Figure 11. TFs and ChIFNα modulate the developmental network of ARs in L. japonicas.

Conclusions

We examined the influence of heterologous expression of ChIFNα on the development of ARs in L. japonicus grown in an in vitro hydroponic system using microscopy, RNA-Seq, and qRT-PCR. We show that TP ARs exhibited more rapid and improved development than those in WT plants, with earlier root primordia formation and more root hairs. This suggests that ChIFNα expression promoted the development of ARs in L. japonicus. According to the RNA-Seq results, more DEGs were found in TPs than in WT plants. GO and KEGG enrichment indicated that the number of DEGs and pathways differed between the two varieties of plants. Co-expression analysis of the DEGs showed that 35 and 18 TFs were involved in ARs formation in TPs and WT plants, respectively. The TFs C3H and C2C2-GATA showed opposite regulatory functions in response to ChIFNα expression.

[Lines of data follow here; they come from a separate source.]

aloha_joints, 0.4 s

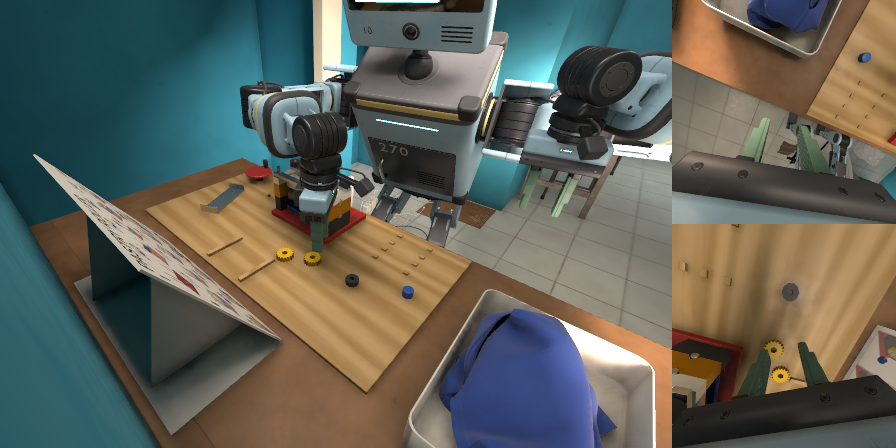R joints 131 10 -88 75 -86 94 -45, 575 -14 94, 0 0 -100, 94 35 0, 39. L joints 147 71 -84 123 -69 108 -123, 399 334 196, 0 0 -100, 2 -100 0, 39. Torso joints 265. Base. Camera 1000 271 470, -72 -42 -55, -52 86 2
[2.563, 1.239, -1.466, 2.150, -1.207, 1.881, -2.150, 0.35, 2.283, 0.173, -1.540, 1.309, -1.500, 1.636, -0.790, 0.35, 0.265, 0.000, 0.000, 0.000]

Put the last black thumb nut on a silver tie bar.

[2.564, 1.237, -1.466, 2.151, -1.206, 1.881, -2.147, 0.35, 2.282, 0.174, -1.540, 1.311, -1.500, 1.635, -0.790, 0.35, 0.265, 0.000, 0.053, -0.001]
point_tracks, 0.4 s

This study reveals that ChIFNα is involved in the regulation of ARs development in L. japonicus, potentially by modulating developmental regulation processes through a variety of molecular networks consisting of signaling pathways and TFs. These findings improve our understanding of how IFN influences developmental regulation in plants and supports the use of this protein in plant genetic engineering.

Disclosure of interest

No potential conflict of interest was reported by the authors.

Additional information

Funding

This research was funded by the National Natural Science Foundation of China (31660685), Guizhou province science and technology plan project (20171044), and Guizhou province high-level innovative talents training project (20164024).